Nachdem der vorab veröffentlichte Titelsong auf Schlagerreferenzen und ein Panflötensolo setzt, waren sich viele Fans unsicher, ob sie sich auf das fünfte Arcade-Fire-Album wirklich freuen sollen.

So groß das Geschrei am Anfang auch war, mit ein wenig Eingewöhnungszeit konnten viele sich dann doch mit den an Abbas „Dancing Queen“ erinnernden Streichern und all den anderen Käsigkeiten arrangieren – zumal „Everything now“, die Single, in ein kathartisches Stadionrockfinale mündet. Und kurz darauf legten Arcade Fire mit einem zweiten Vorabsong nach, der auch den Anhängern des emotionalen Rasselbandenpops der frühen Tage wieder mehr als nur ein guilty pleasure war: Bei der eingängigen Synthiehymne „Creature comfort“ singen Win Butler und seine Ehefrau Régine Chassagne im Call-and-response-Muster über Teenagerselbstmorde wegen Mobbing und vermeintlichen Andersseins.
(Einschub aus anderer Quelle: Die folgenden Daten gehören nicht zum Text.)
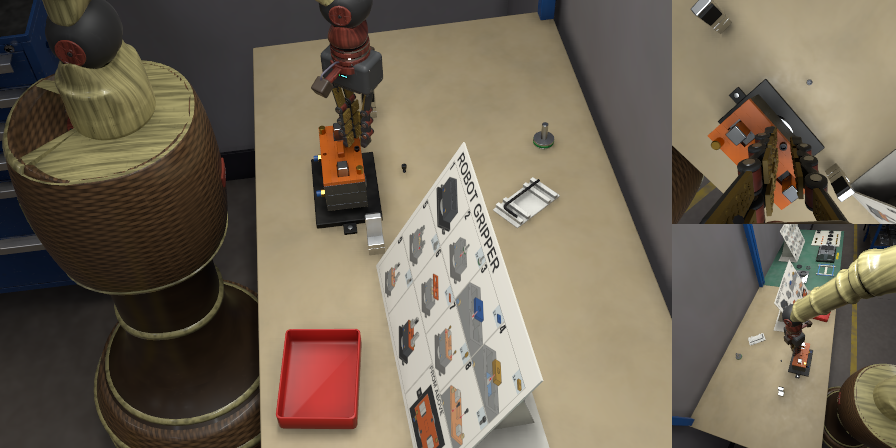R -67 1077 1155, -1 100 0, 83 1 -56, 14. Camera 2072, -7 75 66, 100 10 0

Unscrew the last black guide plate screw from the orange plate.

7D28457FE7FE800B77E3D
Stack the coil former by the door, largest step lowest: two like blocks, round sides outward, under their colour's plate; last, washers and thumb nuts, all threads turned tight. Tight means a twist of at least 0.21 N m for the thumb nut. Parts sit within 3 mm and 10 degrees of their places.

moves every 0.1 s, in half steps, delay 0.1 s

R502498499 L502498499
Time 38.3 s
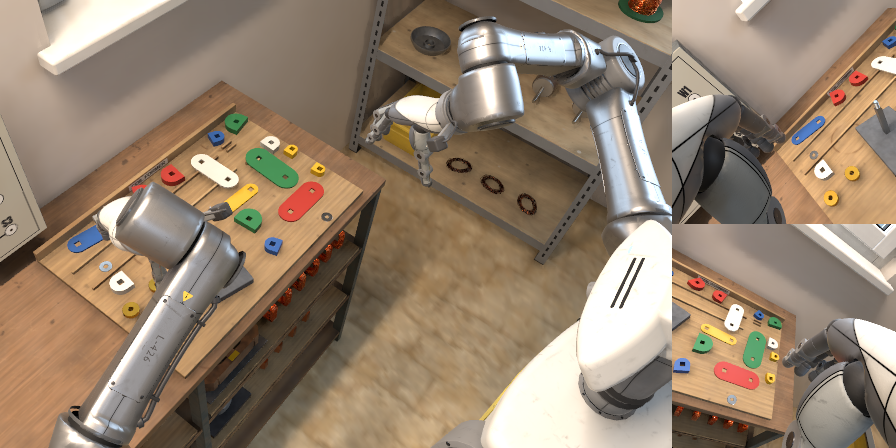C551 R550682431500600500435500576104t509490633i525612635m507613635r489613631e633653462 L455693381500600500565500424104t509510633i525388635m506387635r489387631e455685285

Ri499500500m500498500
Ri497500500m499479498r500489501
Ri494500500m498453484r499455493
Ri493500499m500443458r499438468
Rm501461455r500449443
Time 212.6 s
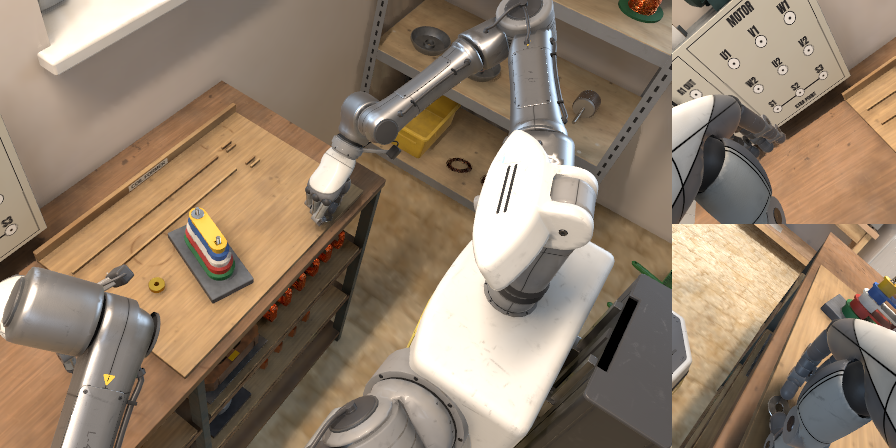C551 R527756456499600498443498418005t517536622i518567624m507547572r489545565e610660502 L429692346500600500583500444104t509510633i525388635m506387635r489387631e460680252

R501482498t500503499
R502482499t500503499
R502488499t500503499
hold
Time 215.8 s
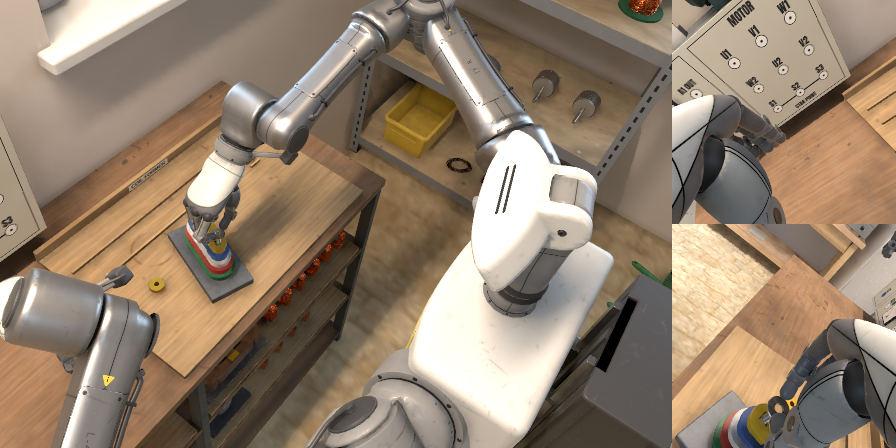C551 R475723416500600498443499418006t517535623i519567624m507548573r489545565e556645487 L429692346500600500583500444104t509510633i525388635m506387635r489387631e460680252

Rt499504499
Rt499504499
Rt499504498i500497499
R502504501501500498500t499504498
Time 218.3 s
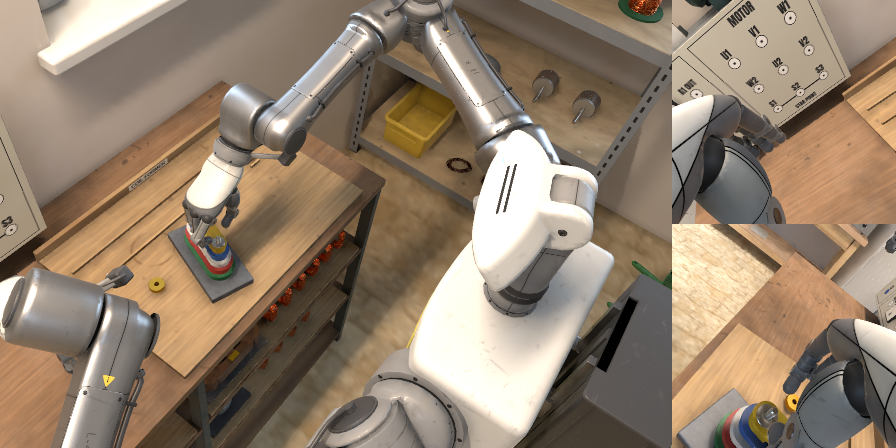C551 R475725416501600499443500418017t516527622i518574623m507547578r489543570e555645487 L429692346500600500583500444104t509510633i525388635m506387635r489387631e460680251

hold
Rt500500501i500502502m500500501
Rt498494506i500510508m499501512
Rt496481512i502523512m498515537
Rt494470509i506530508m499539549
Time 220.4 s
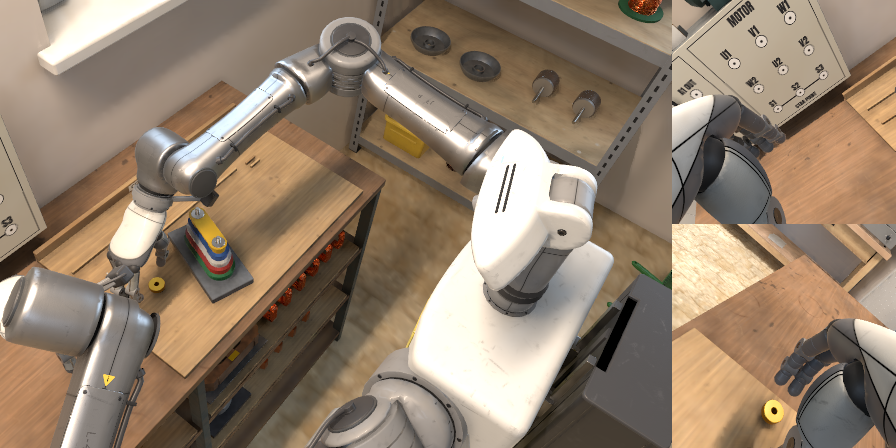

Endlich war da wieder eine unwiderstehliche Refrainzeile, die Pop mit all den ganz großen Gefühlen auflädt: „God, make me famous, if you can’t make it painless.“ Aber reichte das wirklich schon zur kompletten Entwarnung?

Jetzt ist „Everything now“, das Album, endlich da, und tatsächlich kann man höchstens noch beim pluckerigen „Put your Money on me“ über Querverweise zum schwedischen Trash-Vierer diskutieren. „Signs of Life“ macht mit Handclaps, Bläsern und funky Basssounds auf, und „Electric Blue“ säuselt Chassagne im Alleingang – doch auch die Disco-Referenzen sind überschaubar. Wenn der Vorgänger „Reflektor“ vor vier Jahren ein Lagerspalter war, der mit Elektrospielereien die alten Fans verschreckt und neue rekrutiert hat, bringen die Kanadier jetzt ihre verschiedenen Schaffensphasen auf „Everything now“ zu einem ambitionierten Einklang. So klingt „Chemistry“ wie eine zeitgemäße Neuauflage von Joan Jetts „I love Rock’n’Roll“, und „Infinite Content“ kommt zunächst als rumpeliger Rocksong daher, um dann im Anschluss mit dem Titel „Infinite_content“ als anschmiegsame Americana-Nummer zurückzukehren. Passend dazu betreibt Butler in den Texten Zeitdiagnostik, der niemand widersprechen kann: die ungemeine Schnelllebigkeit, das Fehlen jeglicher Gewissheit, der komplett an die Wand gefahrene amerikanische Traum. Und es passt auch, dass Arcade Fire schon vor der Veröffentlichung bewiesen haben, dass sie die derzeit wohl weltbeste Stadionrockband sind. Da punktet dann nämlich nicht nur das Finale von „Everything now“, der Single. Selbst die Songs vom Debüt „Funeral“ haben ja viele „Ohs“ und „Aaahs“ zum Mitgrölen. Und zu ihnen kann man dann irgendwie doch auch ganz wunderbar Discofox tanzen.